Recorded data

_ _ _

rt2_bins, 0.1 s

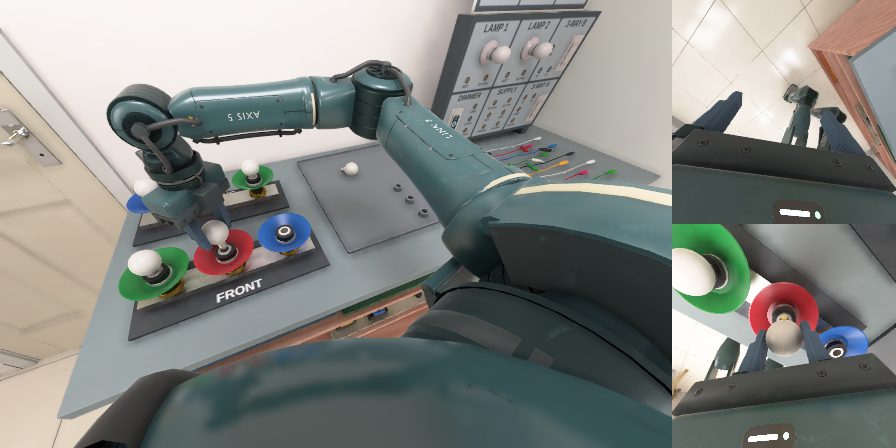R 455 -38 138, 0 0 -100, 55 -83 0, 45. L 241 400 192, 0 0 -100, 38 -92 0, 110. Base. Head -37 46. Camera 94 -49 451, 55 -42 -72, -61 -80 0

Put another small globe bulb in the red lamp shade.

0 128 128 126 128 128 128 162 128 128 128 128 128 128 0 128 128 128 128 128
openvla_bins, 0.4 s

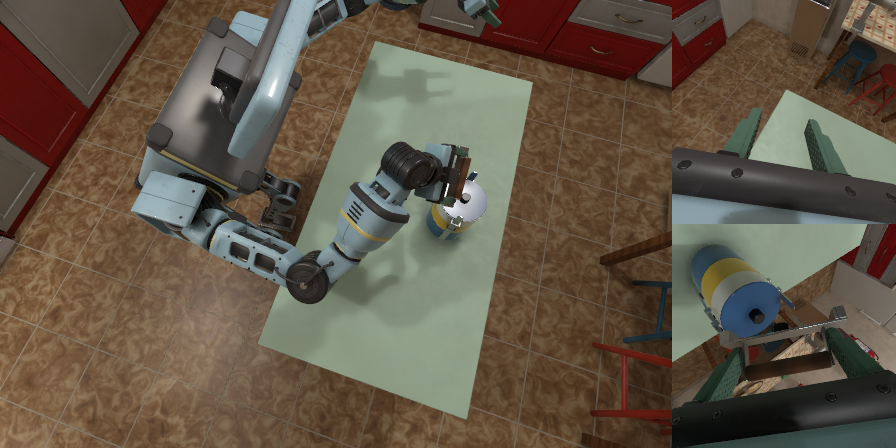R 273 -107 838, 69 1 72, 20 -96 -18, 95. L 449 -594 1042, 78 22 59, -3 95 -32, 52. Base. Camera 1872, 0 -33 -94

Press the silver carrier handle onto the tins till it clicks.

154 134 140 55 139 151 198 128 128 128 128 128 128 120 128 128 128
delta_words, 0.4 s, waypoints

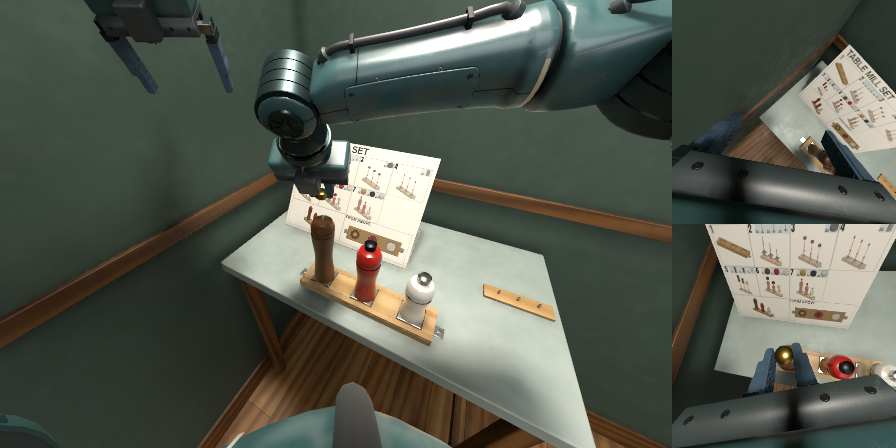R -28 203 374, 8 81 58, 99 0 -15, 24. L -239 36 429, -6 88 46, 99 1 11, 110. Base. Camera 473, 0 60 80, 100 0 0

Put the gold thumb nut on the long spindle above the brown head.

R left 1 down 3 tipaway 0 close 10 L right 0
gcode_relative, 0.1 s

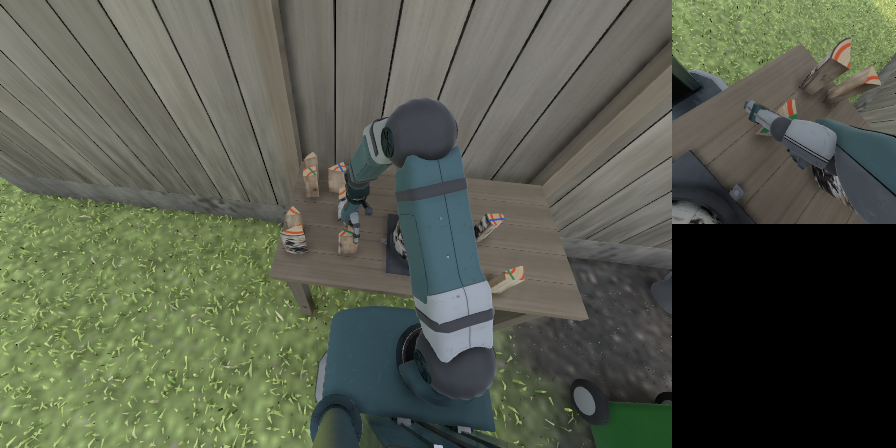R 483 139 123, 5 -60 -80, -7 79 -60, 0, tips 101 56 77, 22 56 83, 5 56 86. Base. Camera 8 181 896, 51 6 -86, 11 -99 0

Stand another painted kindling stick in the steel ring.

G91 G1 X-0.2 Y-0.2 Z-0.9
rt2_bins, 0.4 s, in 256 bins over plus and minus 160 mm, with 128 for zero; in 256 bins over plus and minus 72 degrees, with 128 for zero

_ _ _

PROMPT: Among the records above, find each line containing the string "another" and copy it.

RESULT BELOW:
Put another small globe bulb in the red lamp shade.
Stand another painted kindling stick in the steel ring.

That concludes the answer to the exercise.